BEIJING (Reuters) - Blasts at three sites near government buildings in an eastern Chinese city probably caused by a disgruntled farmer damaged 10 cars and injured at least five people on Thursday, state media reported.
The cause of the near-simultaneous blasts several minutes' drive apart in Fuzhou, Jiangxi province, was being investigated, Xinhua news agency said, but it cited a source at the provincial government saying a disgruntled farmer was most likely to blame.
The blasts shook the prosecutor's office, a district-level government office and the district food and drug administration, Xinhua said. Most of the windows in the eight-storey prosecutor's office were shattered after the explosion less than 100 metres away, it added.
Villager Zhang Weizhang also said it was possible a disgruntled local resident was to blame.
"There are plenty of people complaining about the government. They ignore complaints. They've ignored mine," said Zhang, who said he was in a dispute over forestry rights in Fuzhou's Linchuan district.
"But nobody ordinary would do something like this. This isn't normal for here."
The Fuzhou government did not answer calls seeking comment.

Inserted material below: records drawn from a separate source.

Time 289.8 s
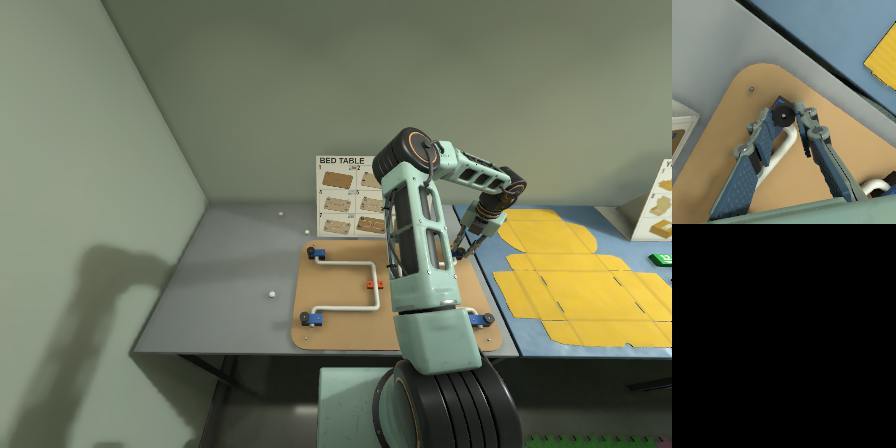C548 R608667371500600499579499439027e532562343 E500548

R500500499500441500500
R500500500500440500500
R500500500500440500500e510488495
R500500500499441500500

Fuzhou's Communist Party boss, Gan Liangmiao, told officials in October that they must "firmly establish the idea that stability comes before all else and stability comes higher than anything else," the Fuzhou Daily said at the time.
This Fuzhou is not the same city as the provincial capital of the neighbouring province of Fujian, which is spelled the same in English but written with different Chinese characters.

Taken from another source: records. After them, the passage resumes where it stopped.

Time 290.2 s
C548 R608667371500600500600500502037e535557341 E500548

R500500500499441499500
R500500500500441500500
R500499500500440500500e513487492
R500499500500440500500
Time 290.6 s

Jiangxi province is home to many mines, which use explosives, and fireworks manufacturers. In past years, disgruntled or mentally unstable Chinese citizens have set off explosions near buildings or on buses.
Such "sudden incidents," as China refers to them, underscore broader government worries about stability in the world's second-largest economy, with a widening gap between rich and poor and growing anger at corruption and environmental issues.
Earlier this month, a petrol bomb set off by a disgruntled former employee at a rural bank in a heavily Tibetan region of northwestern China's Gansu province wounded 49 people.
In 2001, a string of explosions at workers' dormitories in the northern city of Shijiazhuang killed 108 people.
Chinese farmers have been at the centre of many incidents of unrest and protest, with anger frequently focussed on land grabs to make way for infrastructure projects or commercial buildings.
Last year, three people set themselves on fire in a Jiangxi county not far from Fuzhou to try to stop officials forcing them
out of their homes to make way for a bus station.